To construct gradient coding, we use A to denote the possible straggler pattern multiplied by the corresponding decoding matrix, and B to denote how different gradients (or model parameters) are combined in the worker node. Thus, A denotes transmission matrix multiplied by decoding matrices in some sense (as they recover transmitting gradients from received coded symbols) and B can also be regarded as an encoding matrix. Assuming that k is the number of different gradients (data partitions) in all nodes and there are a total of n output channels in all nodes, the dimension of B is $n\times k$. Denoting $\overline{g}={[g_1,g_2,\cdots ,g_k]}^T$ as the vector of all gradients, then worker node i transmits $b_i\overline{g}$, where $b_i$ is the i-th row of B and the encoding vector at node i. The dimension of A is $k\times n$. A row of A corresponds to an instance of straggling patterns, in which 0 means a straggler node and how the gradients are reproduced in the server. Thus, all rows in A denote all possible ways of straggling. Denoting f as the number of surviving workers (none-stragglers), there are at most $n-f$ 0s in each row of A. In the example of Figure 1, we only need the sum of gradients from worker nodes instead of the values of individual gradients. Thus, we have $AB={\mathbf{1}}_{k\times k}$ and each row of $AB\overline{g}$ is identically $G_1+G_2+G_3$, where ${\mathbf{1}}_{k\times k}$ denotes all 1 matrix. For the example, we can easily see that

$$A=\left\{\begin{array}{ccc}0& 1& 2\\ 1& 0& 1\\ 2& -1& 0\end{array}\right\},\mathrm{and}B=\left\{\begin{array}{ccc}1/2& 1& 0\\ 0& 1& -1\\ 1/2& 0& 1\end{array}\right\}.$$

(3)

Clearly, if we want individual values of $\overline{g}$, we should redesign $A,B$ such that $AB$ is an identity matrix. Or if we want the weighted sum of gradients (weights more general than 1), $A,B$ should be also redesigned. From the description, we can see that the main challenge of designing the gradient coding is to find suitable encoding matrix B such that it can correct the straggling loss defined by A. In [34], two different ways of finding B and corresponding A are given, i.e., fractional repetition and cyclic repetition schemes as detailed in the following.

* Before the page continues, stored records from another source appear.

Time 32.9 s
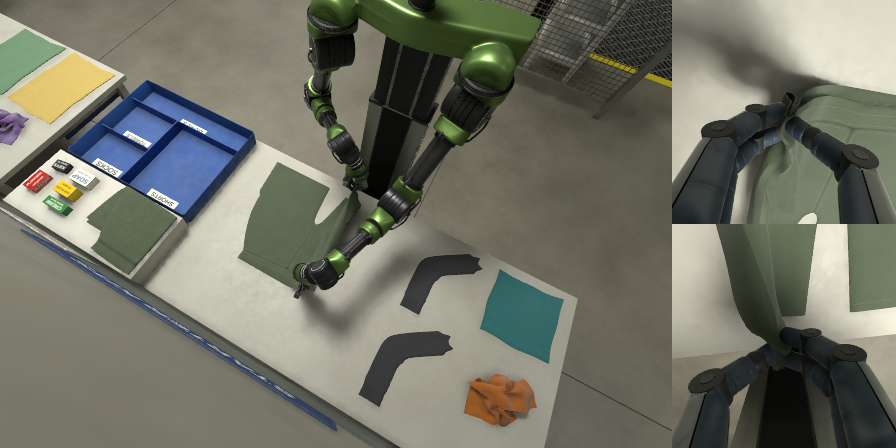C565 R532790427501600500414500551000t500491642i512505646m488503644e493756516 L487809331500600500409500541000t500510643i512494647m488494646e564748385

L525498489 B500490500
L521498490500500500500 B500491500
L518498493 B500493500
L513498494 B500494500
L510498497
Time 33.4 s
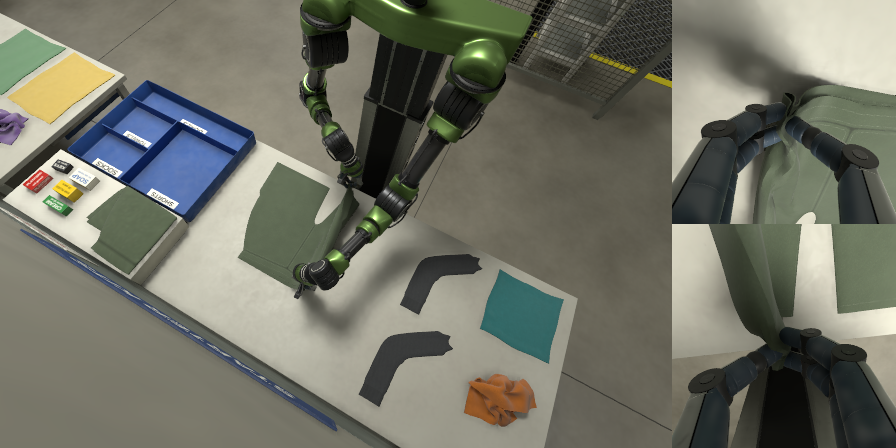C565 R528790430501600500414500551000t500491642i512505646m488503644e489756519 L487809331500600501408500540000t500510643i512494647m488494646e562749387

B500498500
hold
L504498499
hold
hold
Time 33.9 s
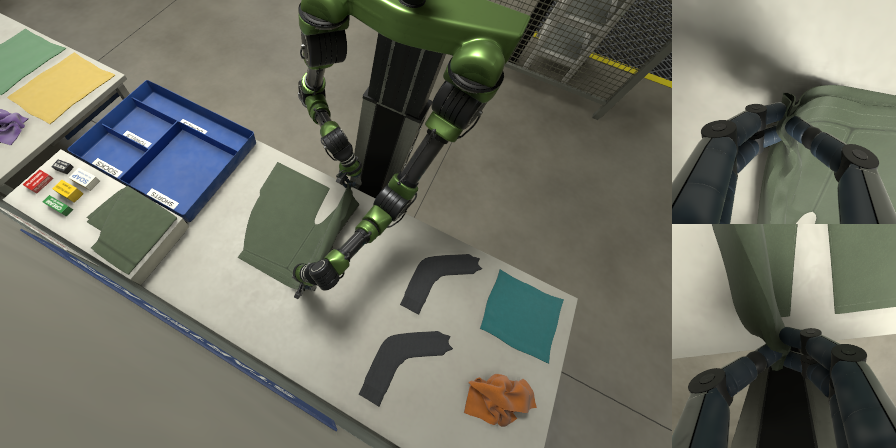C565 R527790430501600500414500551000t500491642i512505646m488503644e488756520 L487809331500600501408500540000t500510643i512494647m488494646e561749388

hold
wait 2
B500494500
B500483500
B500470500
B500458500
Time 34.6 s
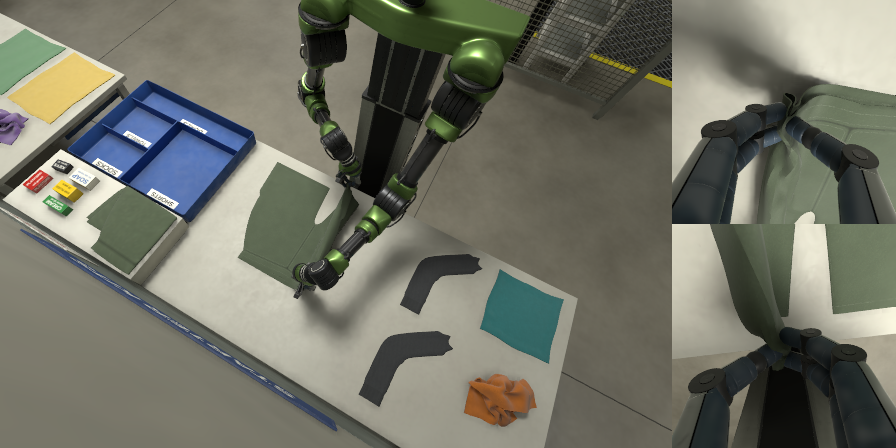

We denote n and s as the number of worker nodes and straggler nodes, respectively, and assume n is a multiple of $s+1$. Then, fractional repetition construction is described as the following steps.

• Divide n workers into $s+1$ groups of size $n/(s+1)$;
• In each group, divide all the data equally and disjointly, assigning $s+1$ partitions to each worker;
• All the groups are replicas of each other;
• After local computing, every worker transmits the sum of its partial gradient.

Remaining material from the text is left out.